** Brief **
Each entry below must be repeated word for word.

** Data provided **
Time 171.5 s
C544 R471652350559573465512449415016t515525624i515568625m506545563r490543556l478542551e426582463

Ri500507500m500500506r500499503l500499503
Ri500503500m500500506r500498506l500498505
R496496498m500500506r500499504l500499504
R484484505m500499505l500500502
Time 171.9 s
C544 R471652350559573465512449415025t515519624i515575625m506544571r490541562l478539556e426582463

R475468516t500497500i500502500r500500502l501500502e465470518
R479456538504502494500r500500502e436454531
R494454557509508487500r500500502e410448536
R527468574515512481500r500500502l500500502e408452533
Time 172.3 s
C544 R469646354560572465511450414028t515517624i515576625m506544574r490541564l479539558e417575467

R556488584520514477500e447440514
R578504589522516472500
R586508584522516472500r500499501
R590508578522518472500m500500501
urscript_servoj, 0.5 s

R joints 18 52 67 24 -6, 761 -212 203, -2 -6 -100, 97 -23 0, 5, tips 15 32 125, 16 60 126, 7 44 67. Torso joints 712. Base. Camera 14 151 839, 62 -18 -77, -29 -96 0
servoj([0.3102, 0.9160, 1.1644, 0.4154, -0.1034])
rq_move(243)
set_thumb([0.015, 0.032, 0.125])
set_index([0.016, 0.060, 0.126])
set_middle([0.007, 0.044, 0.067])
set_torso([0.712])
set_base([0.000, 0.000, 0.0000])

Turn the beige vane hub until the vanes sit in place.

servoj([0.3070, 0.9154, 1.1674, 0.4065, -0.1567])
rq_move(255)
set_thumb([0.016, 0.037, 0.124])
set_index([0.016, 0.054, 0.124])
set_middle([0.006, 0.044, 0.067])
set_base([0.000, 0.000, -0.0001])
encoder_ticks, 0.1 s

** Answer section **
Time 171.5 s
C544 R471652350559573465512449415016t515525624i515568625m506545563r490543556l478542551e426582463

Ri500507500m500500506r500499503l500499503
Ri500503500m500500506r500498506l500498505
R496496498m500500506r500499504l500499504
R484484505m500499505l500500502
Time 171.9 s
C544 R471652350559573465512449415025t515519624i515575625m506544571r490541562l478539556e426582463

R475468516t500497500i500502500r500500502l501500502e465470518
R479456538504502494500r500500502e436454531
R494454557509508487500r500500502e410448536
R527468574515512481500r500500502l500500502e408452533
Time 172.3 s
C544 R469646354560572465511450414028t515517624i515576625m506544574r490541564l479539558e417575467

R556488584520514477500e447440514
R578504589522516472500
R586508584522516472500r500499501
R590508578522518472500m500500501
urscript_servoj, 0.5 s

R joints 18 52 67 24 -6, 761 -212 203, -2 -6 -100, 97 -23 0, 5, tips 15 32 125, 16 60 126, 7 44 67. Torso joints 712. Base. Camera 14 151 839, 62 -18 -77, -29 -96 0
servoj([0.3102, 0.9160, 1.1644, 0.4154, -0.1034])
rq_move(243)
set_thumb([0.015, 0.032, 0.125])
set_index([0.016, 0.060, 0.126])
set_middle([0.007, 0.044, 0.067])
set_torso([0.712])
set_base([0.000, 0.000, 0.0000])

Turn the beige vane hub until the vanes sit in place.

servoj([0.3070, 0.9154, 1.1674, 0.4065, -0.1567])
rq_move(255)
set_thumb([0.016, 0.037, 0.124])
set_index([0.016, 0.054, 0.124])
set_middle([0.006, 0.044, 0.067])
set_base([0.000, 0.000, -0.0001])
encoder_ticks, 0.1 s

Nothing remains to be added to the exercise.